Julie Newman, who has a farm near Margaret River and was a member of a parliamentary advisory committee under former Labor Food and Agriculture Minister Kim Chance, has said she will stand as an independent candidate against Mr Redman next year.
A letter by Mr Redman on GM foods, in the Mail last week, was the catalyst for Ms Newman deciding to challenge him.
Mr Redman’s letter generated a flood of responses from people across Australia, including one from Ms Newman, and two more from local people (see Letters, pages 6 and 7) challenging claims GM technology is safe and adequately regulated.
“I decided to run (for State Parliament) after being contacted by so many people encouraging me to represent their concerns,” Ms Newman said late last week. “They want someone representing them who is not afraid to stand up to the corporate sector.”

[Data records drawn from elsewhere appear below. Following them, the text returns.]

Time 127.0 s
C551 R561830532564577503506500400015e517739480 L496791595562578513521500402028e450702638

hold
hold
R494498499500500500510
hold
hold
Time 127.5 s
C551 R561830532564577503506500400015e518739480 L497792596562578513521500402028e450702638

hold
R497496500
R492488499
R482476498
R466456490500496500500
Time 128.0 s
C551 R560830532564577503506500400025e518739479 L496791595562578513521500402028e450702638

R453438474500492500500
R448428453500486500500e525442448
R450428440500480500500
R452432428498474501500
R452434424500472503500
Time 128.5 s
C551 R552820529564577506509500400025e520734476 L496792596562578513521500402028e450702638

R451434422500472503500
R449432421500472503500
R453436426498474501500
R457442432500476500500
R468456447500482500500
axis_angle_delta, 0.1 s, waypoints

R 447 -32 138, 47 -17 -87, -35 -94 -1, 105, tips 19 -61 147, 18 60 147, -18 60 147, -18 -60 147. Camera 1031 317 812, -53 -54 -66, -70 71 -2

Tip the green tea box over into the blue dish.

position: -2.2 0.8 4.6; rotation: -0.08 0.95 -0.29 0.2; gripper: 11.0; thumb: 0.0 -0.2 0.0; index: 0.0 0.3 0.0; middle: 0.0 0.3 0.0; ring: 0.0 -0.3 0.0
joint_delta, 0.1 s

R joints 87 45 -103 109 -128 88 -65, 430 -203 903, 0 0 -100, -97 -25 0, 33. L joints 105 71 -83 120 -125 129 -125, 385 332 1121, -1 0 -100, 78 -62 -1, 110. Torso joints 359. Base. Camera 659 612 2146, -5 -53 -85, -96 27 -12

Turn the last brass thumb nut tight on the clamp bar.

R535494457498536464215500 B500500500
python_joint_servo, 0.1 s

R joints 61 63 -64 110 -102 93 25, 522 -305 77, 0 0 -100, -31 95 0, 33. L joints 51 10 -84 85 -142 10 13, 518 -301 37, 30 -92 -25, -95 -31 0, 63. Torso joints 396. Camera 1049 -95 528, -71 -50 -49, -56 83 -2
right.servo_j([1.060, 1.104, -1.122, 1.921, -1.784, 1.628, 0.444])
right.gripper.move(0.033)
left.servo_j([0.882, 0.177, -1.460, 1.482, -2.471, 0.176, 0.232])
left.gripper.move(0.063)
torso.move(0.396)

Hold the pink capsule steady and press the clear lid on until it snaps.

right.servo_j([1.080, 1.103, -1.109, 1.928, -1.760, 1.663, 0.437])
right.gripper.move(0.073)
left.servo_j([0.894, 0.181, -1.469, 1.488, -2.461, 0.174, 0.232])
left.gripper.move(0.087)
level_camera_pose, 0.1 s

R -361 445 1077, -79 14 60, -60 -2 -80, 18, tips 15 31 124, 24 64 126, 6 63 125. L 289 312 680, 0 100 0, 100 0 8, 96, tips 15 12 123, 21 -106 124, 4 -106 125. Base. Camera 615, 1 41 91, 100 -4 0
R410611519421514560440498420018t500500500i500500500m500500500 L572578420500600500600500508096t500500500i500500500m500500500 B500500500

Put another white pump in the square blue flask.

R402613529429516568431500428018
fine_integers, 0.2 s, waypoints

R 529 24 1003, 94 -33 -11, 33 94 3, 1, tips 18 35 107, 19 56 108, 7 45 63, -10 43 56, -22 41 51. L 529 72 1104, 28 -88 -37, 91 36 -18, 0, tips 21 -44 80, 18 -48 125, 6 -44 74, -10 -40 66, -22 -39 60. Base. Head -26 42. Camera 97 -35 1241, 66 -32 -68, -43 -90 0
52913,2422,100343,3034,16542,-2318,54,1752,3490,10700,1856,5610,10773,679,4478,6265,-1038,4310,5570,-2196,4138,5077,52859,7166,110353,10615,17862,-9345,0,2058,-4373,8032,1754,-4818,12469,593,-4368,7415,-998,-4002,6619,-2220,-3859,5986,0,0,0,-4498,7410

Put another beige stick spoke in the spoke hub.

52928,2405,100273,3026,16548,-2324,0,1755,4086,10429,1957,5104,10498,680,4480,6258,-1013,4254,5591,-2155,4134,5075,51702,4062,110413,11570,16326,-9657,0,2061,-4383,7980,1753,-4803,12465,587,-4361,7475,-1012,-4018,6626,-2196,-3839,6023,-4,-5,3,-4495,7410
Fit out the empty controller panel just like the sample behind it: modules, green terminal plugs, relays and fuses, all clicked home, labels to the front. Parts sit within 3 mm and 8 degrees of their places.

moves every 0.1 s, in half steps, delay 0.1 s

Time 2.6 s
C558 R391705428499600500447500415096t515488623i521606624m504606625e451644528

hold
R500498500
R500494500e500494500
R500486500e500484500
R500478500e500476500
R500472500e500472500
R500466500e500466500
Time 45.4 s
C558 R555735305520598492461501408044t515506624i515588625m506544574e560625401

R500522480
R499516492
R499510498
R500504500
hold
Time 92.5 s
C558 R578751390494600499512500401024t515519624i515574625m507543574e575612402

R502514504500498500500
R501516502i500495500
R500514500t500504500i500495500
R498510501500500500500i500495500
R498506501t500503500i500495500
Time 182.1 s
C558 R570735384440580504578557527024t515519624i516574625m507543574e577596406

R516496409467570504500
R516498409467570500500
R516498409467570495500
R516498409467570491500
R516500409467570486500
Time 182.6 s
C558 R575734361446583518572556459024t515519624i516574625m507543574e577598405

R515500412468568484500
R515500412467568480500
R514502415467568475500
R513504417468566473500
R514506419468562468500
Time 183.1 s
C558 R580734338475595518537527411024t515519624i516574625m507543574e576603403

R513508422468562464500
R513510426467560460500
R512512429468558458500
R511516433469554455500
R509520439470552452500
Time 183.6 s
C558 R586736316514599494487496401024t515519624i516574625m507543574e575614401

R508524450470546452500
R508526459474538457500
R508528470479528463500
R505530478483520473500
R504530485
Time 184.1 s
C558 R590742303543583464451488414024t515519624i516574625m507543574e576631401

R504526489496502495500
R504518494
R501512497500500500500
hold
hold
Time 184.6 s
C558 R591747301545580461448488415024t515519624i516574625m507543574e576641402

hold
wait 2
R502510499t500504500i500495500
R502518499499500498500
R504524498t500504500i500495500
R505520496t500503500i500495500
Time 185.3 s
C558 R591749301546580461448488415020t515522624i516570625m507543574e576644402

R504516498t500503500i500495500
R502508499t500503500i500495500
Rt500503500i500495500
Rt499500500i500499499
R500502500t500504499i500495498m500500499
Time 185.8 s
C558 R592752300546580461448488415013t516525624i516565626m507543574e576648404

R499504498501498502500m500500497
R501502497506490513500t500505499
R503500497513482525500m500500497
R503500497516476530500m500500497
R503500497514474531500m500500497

Ms Newman is a campaigner against GM crops, and has held past agripolitical positions including on the Grains Council of Australia’s policy and seed council and as vice president of WAFarmers grains council.
Now living in Darling Downs on the southern outskirts of Perth while she studies politics at Notre Dame University, Ms Newman was involved in business and farming in Newdegate and said she is considering moving closer to her farm near Margaret River when she finishes her degree.
“If I am elected I will work with whoever is in government to ensure the viability of local industry, while ensuring that the natural assets and attractions of this truly beautiful and diverse electorate are protected, valued and preserved for the future,” she said.
Ms Newman said her key issue was the “current lack of risk management” to protect the electorate from adverse impacts caused by big business.
Concerns include GM crops, fracking for oil and gas and corporate farming.
She said she believed genuine concerns of people in the South West region are being ignored by Mr Redman.
“It is not good governance to ignore risks and risk management,” she said. “I am concerned about the strong influence on our State’s agricultural and food policies by large multinational companies whose primary concerns are corporate profits, not the future of our rural communities.
“Terry Redman has literally asked the GM companies to control our plant breeding and seed industry, and as a result Monsanto and the Department of Agriculture and Food now share the same South Perth address.
“Terry Redman’s GM policies are dividing our community and causing huge concern locally, and in our export markets. We cannot afford the disastrous risks associated with the proposed GM wheat, wine, potatoes, fruit, vegetables, dairy pasture and trees.”
As previously reported, electoral boundary changes which come into effect at the next election are expected to weaken Mr Redman’s hold on Warren Blackwood.
The new boundaries will see him lose his Nationals powerbase in the east, while picking up predominantly Liberal, Labor and Greens voters from Vasse at the Margaret River and Witchcliffe booths and from the Donnybrook-Balingup Shire in the north.